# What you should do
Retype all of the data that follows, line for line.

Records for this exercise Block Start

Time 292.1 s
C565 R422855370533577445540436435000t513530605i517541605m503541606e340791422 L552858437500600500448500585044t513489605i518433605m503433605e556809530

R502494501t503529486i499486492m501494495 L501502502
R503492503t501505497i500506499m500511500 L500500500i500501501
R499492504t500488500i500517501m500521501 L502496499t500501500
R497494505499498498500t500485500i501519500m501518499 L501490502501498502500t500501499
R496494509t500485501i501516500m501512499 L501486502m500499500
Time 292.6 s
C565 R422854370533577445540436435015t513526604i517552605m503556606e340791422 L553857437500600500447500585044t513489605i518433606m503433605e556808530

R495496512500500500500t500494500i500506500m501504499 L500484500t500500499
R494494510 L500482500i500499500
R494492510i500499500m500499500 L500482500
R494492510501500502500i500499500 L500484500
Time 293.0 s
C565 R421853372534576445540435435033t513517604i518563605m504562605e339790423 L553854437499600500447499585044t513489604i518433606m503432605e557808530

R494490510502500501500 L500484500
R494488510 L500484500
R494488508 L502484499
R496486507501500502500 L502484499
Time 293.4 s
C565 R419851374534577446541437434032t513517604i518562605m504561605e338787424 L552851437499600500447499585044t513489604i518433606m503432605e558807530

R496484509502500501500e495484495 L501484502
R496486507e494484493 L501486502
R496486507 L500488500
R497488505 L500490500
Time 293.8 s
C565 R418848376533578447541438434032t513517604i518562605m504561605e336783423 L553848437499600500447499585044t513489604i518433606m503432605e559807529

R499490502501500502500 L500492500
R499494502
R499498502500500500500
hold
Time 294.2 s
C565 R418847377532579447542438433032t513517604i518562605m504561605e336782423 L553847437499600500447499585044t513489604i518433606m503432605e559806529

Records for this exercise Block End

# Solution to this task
Time 292.1 s
C565 R422855370533577445540436435000t513530605i517541605m503541606e340791422 L552858437500600500448500585044t513489605i518433605m503433605e556809530

R502494501t503529486i499486492m501494495 L501502502
R503492503t501505497i500506499m500511500 L500500500i500501501
R499492504t500488500i500517501m500521501 L502496499t500501500
R497494505499498498500t500485500i501519500m501518499 L501490502501498502500t500501499
R496494509t500485501i501516500m501512499 L501486502m500499500
Time 292.6 s
C565 R422854370533577445540436435015t513526604i517552605m503556606e340791422 L553857437500600500447500585044t513489605i518433606m503433605e556808530

R495496512500500500500t500494500i500506500m501504499 L500484500t500500499
R494494510 L500482500i500499500
R494492510i500499500m500499500 L500482500
R494492510501500502500i500499500 L500484500
Time 293.0 s
C565 R421853372534576445540435435033t513517604i518563605m504562605e339790423 L553854437499600500447499585044t513489604i518433606m503432605e557808530

R494490510502500501500 L500484500
R494488510 L500484500
R494488508 L502484499
R496486507501500502500 L502484499
Time 293.4 s
C565 R419851374534577446541437434032t513517604i518562605m504561605e338787424 L552851437499600500447499585044t513489604i518433606m503432605e558807530

R496484509502500501500e495484495 L501484502
R496486507e494484493 L501486502
R496486507 L500488500
R497488505 L500490500
Time 293.8 s
C565 R418848376533578447541438434032t513517604i518562605m504561605e336783423 L553848437499600500447499585044t513489604i518433606m503432605e559807529

R499490502501500502500 L500492500
R499494502
R499498502500500500500
hold
Time 294.2 s
C565 R418847377532579447542438433032t513517604i518562605m504561605e336782423 L553847437499600500447499585044t513489604i518433606m503432605e559806529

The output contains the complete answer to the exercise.